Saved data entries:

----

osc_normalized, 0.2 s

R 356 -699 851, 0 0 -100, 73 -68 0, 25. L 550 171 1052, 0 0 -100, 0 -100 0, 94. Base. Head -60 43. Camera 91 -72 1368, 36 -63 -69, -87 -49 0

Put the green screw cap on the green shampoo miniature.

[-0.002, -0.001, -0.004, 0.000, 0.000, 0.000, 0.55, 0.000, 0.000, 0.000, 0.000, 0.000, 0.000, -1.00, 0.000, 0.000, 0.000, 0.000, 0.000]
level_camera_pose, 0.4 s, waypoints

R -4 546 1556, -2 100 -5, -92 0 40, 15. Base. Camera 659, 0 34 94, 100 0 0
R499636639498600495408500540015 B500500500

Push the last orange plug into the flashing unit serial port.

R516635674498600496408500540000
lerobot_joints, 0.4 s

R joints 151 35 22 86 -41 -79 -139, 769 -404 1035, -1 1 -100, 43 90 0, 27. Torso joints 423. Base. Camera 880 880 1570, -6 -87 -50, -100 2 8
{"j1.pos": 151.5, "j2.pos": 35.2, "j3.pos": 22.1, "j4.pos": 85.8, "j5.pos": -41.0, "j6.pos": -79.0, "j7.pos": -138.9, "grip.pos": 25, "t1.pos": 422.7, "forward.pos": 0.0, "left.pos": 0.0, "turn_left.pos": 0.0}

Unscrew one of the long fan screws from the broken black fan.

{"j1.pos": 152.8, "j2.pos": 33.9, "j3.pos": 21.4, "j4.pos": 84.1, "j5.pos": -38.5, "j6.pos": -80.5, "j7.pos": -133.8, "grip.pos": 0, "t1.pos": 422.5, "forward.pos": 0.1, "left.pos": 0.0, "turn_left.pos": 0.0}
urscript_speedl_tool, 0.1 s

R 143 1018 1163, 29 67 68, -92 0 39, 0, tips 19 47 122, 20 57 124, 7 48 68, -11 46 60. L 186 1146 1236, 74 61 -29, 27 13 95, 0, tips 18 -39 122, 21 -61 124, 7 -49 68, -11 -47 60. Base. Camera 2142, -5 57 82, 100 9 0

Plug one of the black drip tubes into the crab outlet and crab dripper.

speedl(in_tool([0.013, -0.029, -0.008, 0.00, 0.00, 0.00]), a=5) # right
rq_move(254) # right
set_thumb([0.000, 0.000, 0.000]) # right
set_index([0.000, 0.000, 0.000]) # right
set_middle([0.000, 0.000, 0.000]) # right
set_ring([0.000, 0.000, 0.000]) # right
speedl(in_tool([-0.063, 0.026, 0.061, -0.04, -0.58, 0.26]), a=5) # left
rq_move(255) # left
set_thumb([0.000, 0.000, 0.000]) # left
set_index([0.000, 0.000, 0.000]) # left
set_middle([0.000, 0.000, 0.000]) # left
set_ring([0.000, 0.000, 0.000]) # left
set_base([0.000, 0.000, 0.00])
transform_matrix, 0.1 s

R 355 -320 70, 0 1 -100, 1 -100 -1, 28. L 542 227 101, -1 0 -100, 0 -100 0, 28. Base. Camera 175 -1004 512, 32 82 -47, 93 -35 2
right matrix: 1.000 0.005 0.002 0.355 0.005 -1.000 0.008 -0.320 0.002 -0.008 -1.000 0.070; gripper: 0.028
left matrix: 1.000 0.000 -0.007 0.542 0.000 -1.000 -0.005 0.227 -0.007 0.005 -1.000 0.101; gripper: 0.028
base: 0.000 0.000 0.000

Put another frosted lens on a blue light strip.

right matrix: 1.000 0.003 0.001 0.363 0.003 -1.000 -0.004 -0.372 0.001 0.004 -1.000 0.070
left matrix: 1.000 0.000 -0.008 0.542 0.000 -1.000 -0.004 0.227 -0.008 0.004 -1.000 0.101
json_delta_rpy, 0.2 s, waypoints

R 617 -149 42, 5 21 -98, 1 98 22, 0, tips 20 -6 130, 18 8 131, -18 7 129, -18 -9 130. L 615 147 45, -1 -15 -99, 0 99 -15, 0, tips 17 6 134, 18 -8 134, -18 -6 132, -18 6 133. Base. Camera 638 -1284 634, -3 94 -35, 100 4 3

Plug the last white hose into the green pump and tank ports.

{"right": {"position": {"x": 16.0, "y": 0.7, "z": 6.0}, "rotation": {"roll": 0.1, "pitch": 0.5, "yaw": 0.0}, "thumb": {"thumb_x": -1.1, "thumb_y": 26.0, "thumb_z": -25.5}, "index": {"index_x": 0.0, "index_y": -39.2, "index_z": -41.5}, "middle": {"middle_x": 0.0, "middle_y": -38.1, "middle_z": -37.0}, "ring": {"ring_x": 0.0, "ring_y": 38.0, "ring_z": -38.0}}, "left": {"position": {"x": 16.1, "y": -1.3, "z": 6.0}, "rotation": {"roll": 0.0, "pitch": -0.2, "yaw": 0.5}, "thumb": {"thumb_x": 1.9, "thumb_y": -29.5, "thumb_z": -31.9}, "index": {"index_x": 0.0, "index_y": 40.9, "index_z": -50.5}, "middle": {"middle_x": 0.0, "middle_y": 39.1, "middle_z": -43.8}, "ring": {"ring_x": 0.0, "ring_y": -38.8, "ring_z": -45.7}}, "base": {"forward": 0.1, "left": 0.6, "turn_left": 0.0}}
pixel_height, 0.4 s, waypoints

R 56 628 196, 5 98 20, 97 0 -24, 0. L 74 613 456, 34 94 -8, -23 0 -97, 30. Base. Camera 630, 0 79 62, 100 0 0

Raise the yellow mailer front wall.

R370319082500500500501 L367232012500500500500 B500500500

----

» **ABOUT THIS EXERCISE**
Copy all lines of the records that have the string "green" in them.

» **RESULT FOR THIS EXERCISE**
Put the green screw cap on the green shampoo miniature.
Plug the last white hose into the green pump and tank ports.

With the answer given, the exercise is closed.